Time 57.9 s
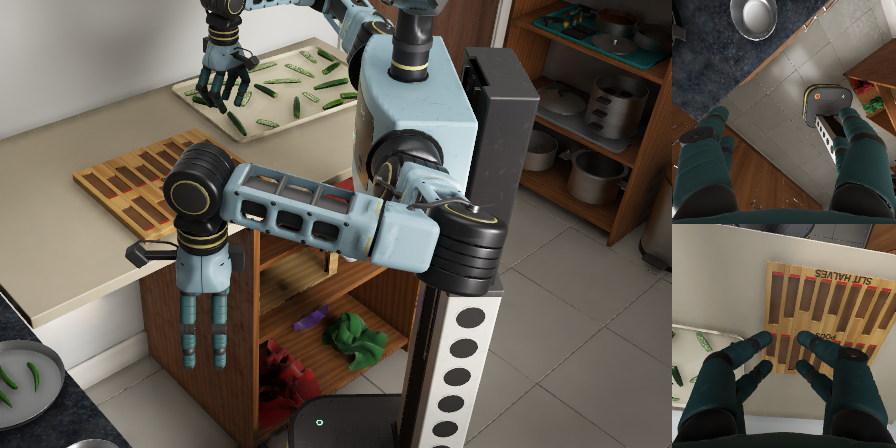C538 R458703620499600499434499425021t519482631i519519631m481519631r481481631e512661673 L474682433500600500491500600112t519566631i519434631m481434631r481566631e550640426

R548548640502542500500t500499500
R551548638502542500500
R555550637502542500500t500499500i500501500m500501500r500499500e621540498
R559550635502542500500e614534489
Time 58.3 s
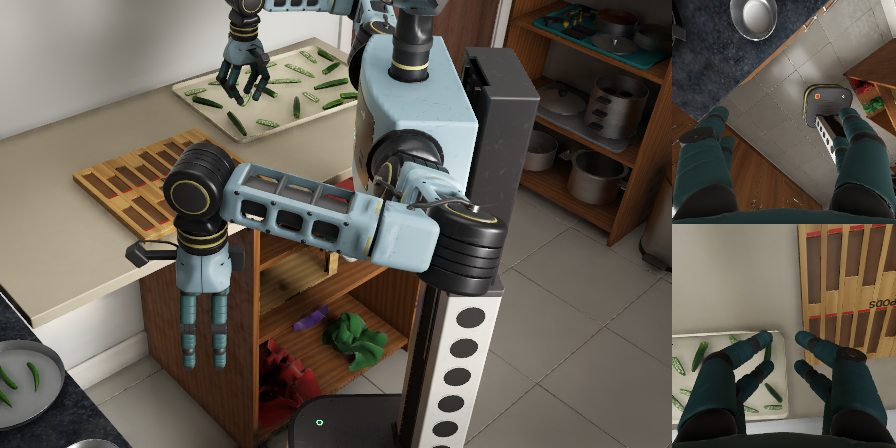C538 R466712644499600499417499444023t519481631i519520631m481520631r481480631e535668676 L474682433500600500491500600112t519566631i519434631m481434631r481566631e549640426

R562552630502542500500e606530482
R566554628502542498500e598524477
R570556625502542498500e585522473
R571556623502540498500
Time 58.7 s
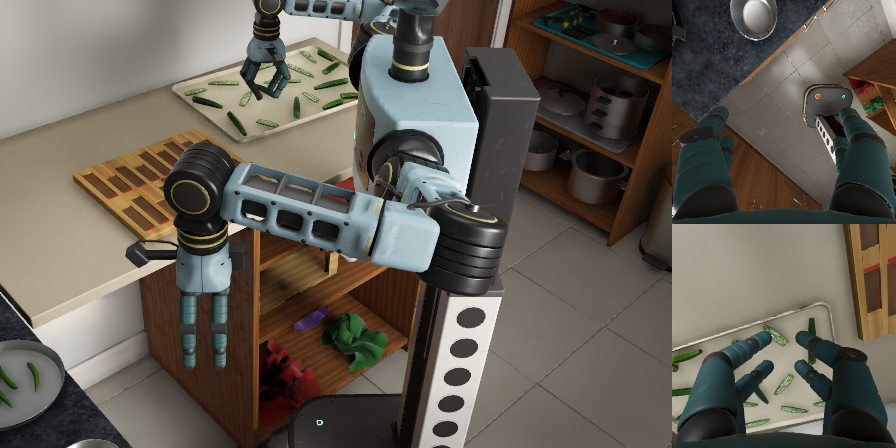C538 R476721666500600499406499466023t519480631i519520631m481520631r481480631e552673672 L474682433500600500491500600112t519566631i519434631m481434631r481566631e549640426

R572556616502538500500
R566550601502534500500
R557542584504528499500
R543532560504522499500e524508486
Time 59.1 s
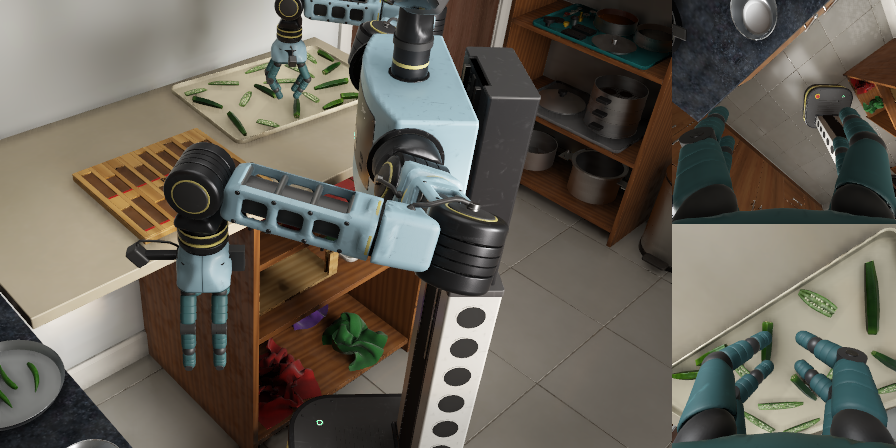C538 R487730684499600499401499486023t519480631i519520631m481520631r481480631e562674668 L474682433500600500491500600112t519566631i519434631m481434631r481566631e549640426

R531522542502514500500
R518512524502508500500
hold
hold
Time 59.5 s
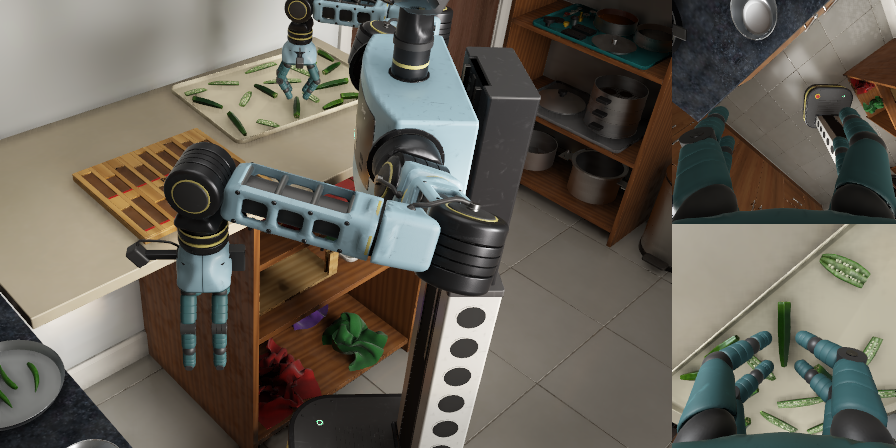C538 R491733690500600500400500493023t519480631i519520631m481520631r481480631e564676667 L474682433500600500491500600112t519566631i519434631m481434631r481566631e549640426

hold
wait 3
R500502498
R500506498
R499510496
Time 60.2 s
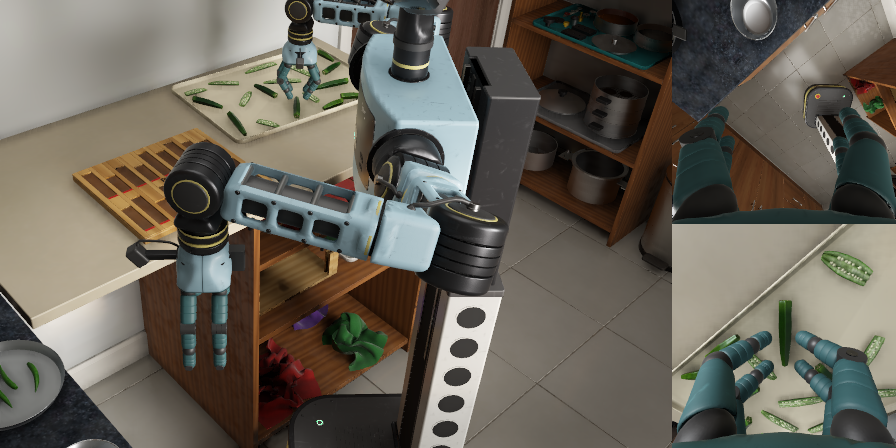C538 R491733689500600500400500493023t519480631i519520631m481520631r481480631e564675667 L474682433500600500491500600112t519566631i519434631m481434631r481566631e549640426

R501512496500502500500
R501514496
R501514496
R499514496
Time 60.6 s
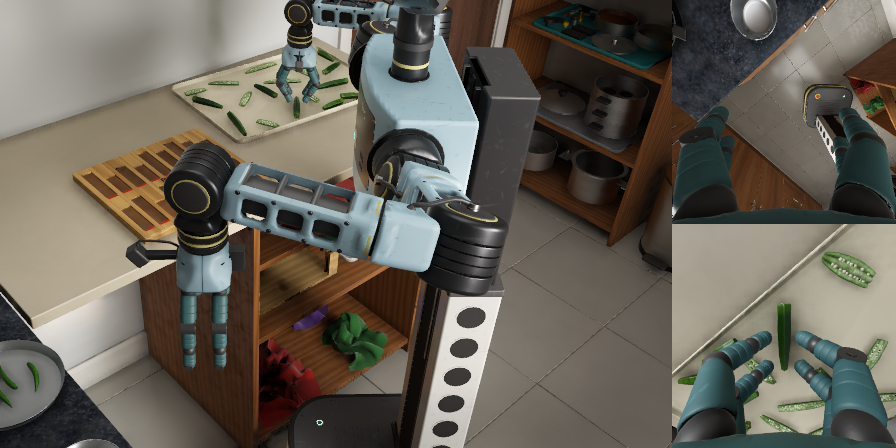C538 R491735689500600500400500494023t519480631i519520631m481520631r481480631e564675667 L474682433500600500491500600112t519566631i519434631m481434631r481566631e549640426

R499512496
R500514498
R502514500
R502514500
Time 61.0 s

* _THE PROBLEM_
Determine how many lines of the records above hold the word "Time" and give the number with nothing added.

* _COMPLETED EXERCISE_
8